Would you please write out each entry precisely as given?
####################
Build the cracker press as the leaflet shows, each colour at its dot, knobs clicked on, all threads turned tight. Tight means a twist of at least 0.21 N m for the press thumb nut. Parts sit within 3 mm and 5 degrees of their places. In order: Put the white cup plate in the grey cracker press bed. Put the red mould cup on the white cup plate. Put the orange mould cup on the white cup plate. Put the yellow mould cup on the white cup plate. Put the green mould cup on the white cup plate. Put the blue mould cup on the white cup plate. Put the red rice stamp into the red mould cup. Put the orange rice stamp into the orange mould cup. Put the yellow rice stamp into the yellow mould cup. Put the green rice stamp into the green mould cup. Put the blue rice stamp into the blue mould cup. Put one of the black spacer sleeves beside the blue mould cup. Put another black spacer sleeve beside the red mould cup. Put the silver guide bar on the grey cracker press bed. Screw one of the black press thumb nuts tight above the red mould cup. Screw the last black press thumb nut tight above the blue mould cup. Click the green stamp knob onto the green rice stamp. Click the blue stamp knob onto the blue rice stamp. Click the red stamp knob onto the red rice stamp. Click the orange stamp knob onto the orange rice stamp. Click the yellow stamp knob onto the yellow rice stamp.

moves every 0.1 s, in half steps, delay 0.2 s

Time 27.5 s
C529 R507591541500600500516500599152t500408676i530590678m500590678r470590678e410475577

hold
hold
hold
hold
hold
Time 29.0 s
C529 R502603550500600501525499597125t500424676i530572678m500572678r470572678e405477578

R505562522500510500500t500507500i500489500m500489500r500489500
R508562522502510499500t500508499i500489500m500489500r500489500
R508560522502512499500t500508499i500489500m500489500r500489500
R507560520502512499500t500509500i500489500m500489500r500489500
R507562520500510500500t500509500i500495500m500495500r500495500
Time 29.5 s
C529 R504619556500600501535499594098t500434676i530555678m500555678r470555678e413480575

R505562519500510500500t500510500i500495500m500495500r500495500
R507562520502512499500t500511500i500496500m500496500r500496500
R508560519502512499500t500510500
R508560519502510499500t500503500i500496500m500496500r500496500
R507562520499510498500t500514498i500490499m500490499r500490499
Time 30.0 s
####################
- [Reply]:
Build the cracker press as the leaflet shows, each colour at its dot, knobs clicked on, all threads turned tight. Tight means a twist of at least 0.21 N m for the press thumb nut. Parts sit within 3 mm and 5 degrees of their places. In order: Put the white cup plate in the grey cracker press bed. Put the red mould cup on the white cup plate. Put the orange mould cup on the white cup plate. Put the yellow mould cup on the white cup plate. Put the green mould cup on the white cup plate. Put the blue mould cup on the white cup plate. Put the red rice stamp into the red mould cup. Put the orange rice stamp into the orange mould cup. Put the yellow rice stamp into the yellow mould cup. Put the green rice stamp into the green mould cup. Put the blue rice stamp into the blue mould cup. Put one of the black spacer sleeves beside the blue mould cup. Put another black spacer sleeve beside the red mould cup. Put the silver guide bar on the grey cracker press bed. Screw one of the black press thumb nuts tight above the red mould cup. Screw the last black press thumb nut tight above the blue mould cup. Click the green stamp knob onto the green rice stamp. Click the blue stamp knob onto the blue rice stamp. Click the red stamp knob onto the red rice stamp. Click the orange stamp knob onto the orange rice stamp. Click the yellow stamp knob onto the yellow rice stamp.

moves every 0.1 s, in half steps, delay 0.2 s

Time 27.5 s
C529 R507591541500600500516500599152t500408676i530590678m500590678r470590678e410475577

hold
hold
hold
hold
hold
Time 29.0 s
C529 R502603550500600501525499597125t500424676i530572678m500572678r470572678e405477578

R505562522500510500500t500507500i500489500m500489500r500489500
R508562522502510499500t500508499i500489500m500489500r500489500
R508560522502512499500t500508499i500489500m500489500r500489500
R507560520502512499500t500509500i500489500m500489500r500489500
R507562520500510500500t500509500i500495500m500495500r500495500
Time 29.5 s
C529 R504619556500600501535499594098t500434676i530555678m500555678r470555678e413480575

R505562519500510500500t500510500i500495500m500495500r500495500
R507562520502512499500t500511500i500496500m500496500r500496500
R508560519502512499500t500510500
R508560519502510499500t500503500i500496500m500496500r500496500
R507562520499510498500t500514498i500490499m500490499r500490499
Time 30.0 s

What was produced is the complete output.